The idea of creating a French villa in the United States dates back some thirty years, after the inauguration in Japan of the Villa Kujoyama for French and Japanese artists. The project was revived with the pandemic and a first “local villa” was opened in San Francisco in August 2020 as a trial run.

Given the importance of the United States in “the global geography of arts and ideas since at least the end of World War II,” the presence of a residence on a national scale was necessary in this country “which is what Italy was probably in the seventeenth century when the French Academy was created in Rome,” continues the cultural adviser. “The Villa Albertine was born in the context of health crisis. And we are all concerned by climate change, the increase of inequalities… However, we have to admit that we have not found the definitive answers to these questions. We are convinced that creators and thinkers have important things to say about these major contemporary issues. Villa Albertine recognizes the importance of the United States to these issues.”
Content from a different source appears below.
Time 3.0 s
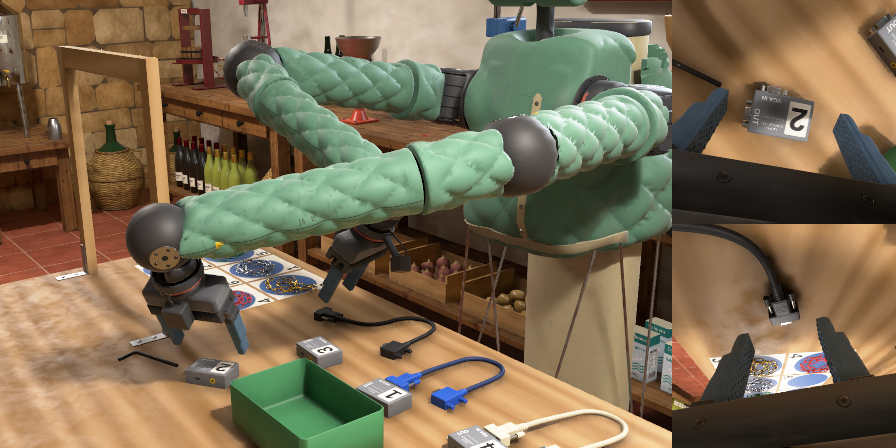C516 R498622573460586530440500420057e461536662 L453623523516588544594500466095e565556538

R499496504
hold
The villa, which will be housed in the Cultural Services Department in New York, will be inaugurated in September and is financed with public and private funds (FACE and Bettencourt-Schueller foundations, private donors, etc.). It will mobilize eighty people, in charge of accompanying residents for a “tailored” experience, by providing the contacts and resources necessary to carry out their projects (housing, transportation, offices…). “It is no longer up to the resident to adapt to the villa, but for the villa to adapt to the resident,” summarizes Bruel.

Sixty residents arriving in the United States in November (if the opening of the borders allows it) will be part of the first promotion. Among those selected are photographer Nicolas Floc’h, who will travel the Mississippi River by boat to immortalize the changing colors of the water as part of a reflection on climate change; writer Constance Debré, who will study counterculture in New York; and Franco-Senegalese director Alain Gomis, who will travel between New York, Chicago, Boston and Los Angeles to prepare a film inspired by a jazz figure… Given the novelty of the “villa”, no call for projects has been made for this first year, but this will not be the case for the following promotions. The residencies will last one to three months.

Not all residents will be housed in permanent locations, such as the “Villa San Francisco” studio or the Residence of France in Washington. Some will stay in rental apartments or be hosted by partner institutions and francophile American guests (producers and collectors in Los Angeles, for example). This is a way to avoid residents staying in their ivory towers – and for the government to reduce the costs of the operation. “Even if the relationship between France and the United States is excellent, it is clear that, in the cultural arena, Americans are also looking at other geographies, such as Africa and Asia. And when they look at us, it is sometimes with misunderstandings that may be old, on secularism or freedom of expression, for example, or more recently, on diversity issues. They see us as a country where it is still good to live, but which perhaps has fewer interesting things to say than in the past,” explains Bruel.

This decentralized and “hyper-flexible” villa also allows for the “re-branding” of Cultural Services, after seventy years of presence on American soil and two years after Bruel took office. The Villa will continue to develop the many programs for professionals in the arts, culture, science, and technology already offered by the organization (the cultural arm of the Embassy), and will launch new exchange initiatives, notably for podcast creators and museum directors. “To renew Americans’ view of France, we need to renew those who embody France in the eyes of Americans, and in particular let creators and thinkers play that role first. As Cultural Services, our role is not, any longer, to speak for France, but rather to let France express itself in all its cultural diversity,” concludes Bruel. “The villa will allow us to go further in this work of renewing not only the cultural narrative on contemporary France, but also those who are best able to embody this narrative on the American terrain. And the French in the United States have a great role to play here.”